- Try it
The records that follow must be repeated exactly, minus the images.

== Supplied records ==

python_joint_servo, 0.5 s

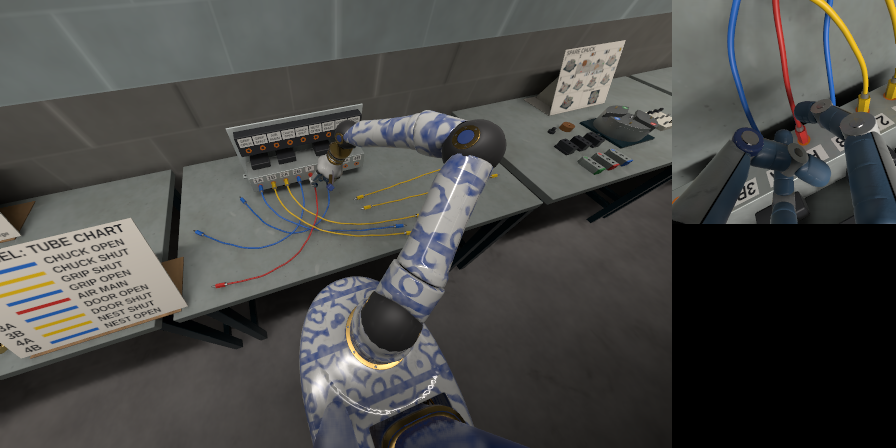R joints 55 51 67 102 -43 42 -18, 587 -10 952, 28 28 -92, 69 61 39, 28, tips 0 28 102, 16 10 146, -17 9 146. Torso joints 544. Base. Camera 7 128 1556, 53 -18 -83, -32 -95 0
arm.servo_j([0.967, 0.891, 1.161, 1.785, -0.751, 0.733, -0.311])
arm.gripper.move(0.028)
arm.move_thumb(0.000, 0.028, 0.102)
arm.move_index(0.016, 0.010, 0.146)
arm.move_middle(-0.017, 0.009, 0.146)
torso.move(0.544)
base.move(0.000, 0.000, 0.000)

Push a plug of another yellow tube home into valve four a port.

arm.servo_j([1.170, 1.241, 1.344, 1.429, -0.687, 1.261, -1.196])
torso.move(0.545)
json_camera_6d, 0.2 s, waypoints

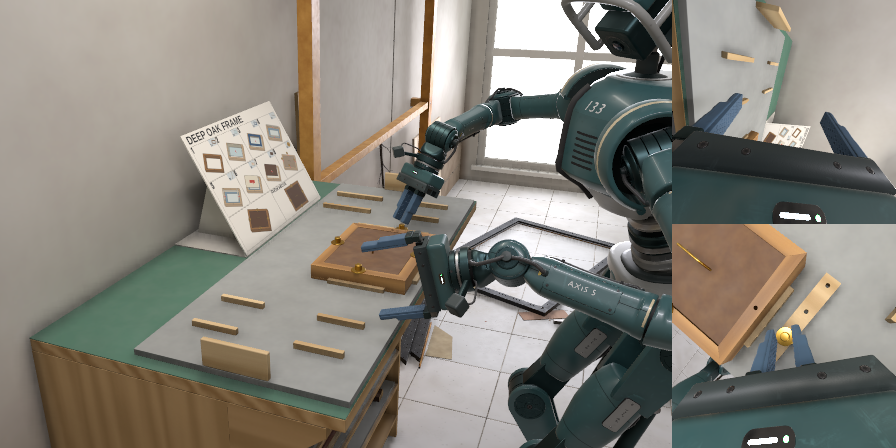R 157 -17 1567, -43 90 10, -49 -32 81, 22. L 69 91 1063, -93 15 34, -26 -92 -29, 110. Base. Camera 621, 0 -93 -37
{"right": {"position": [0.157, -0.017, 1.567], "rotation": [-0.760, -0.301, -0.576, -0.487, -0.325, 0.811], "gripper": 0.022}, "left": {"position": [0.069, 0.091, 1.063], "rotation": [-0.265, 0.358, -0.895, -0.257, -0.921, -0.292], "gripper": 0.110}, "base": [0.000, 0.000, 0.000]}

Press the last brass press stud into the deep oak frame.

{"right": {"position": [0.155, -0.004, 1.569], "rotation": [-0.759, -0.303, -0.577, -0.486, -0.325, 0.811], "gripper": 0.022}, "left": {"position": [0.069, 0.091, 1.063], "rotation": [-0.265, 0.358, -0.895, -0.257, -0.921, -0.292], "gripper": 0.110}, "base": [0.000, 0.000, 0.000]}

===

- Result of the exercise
python_joint_servo, 0.5 s

R joints 55 51 67 102 -43 42 -18, 587 -10 952, 28 28 -92, 69 61 39, 28, tips 0 28 102, 16 10 146, -17 9 146. Torso joints 544. Base. Camera 7 128 1556, 53 -18 -83, -32 -95 0
arm.servo_j([0.967, 0.891, 1.161, 1.785, -0.751, 0.733, -0.311])
arm.gripper.move(0.028)
arm.move_thumb(0.000, 0.028, 0.102)
arm.move_index(0.016, 0.010, 0.146)
arm.move_middle(-0.017, 0.009, 0.146)
torso.move(0.544)
base.move(0.000, 0.000, 0.000)

Push a plug of another yellow tube home into valve four a port.

arm.servo_j([1.170, 1.241, 1.344, 1.429, -0.687, 1.261, -1.196])
torso.move(0.545)
json_camera_6d, 0.2 s, waypoints

R 157 -17 1567, -43 90 10, -49 -32 81, 22. L 69 91 1063, -93 15 34, -26 -92 -29, 110. Base. Camera 621, 0 -93 -37
{"right": {"position": [0.157, -0.017, 1.567], "rotation": [-0.760, -0.301, -0.576, -0.487, -0.325, 0.811], "gripper": 0.022}, "left": {"position": [0.069, 0.091, 1.063], "rotation": [-0.265, 0.358, -0.895, -0.257, -0.921, -0.292], "gripper": 0.110}, "base": [0.000, 0.000, 0.000]}

Press the last brass press stud into the deep oak frame.

{"right": {"position": [0.155, -0.004, 1.569], "rotation": [-0.759, -0.303, -0.577, -0.486, -0.325, 0.811], "gripper": 0.022}, "left": {"position": [0.069, 0.091, 1.063], "rotation": [-0.265, 0.358, -0.895, -0.257, -0.921, -0.292], "gripper": 0.110}, "base": [0.000, 0.000, 0.000]}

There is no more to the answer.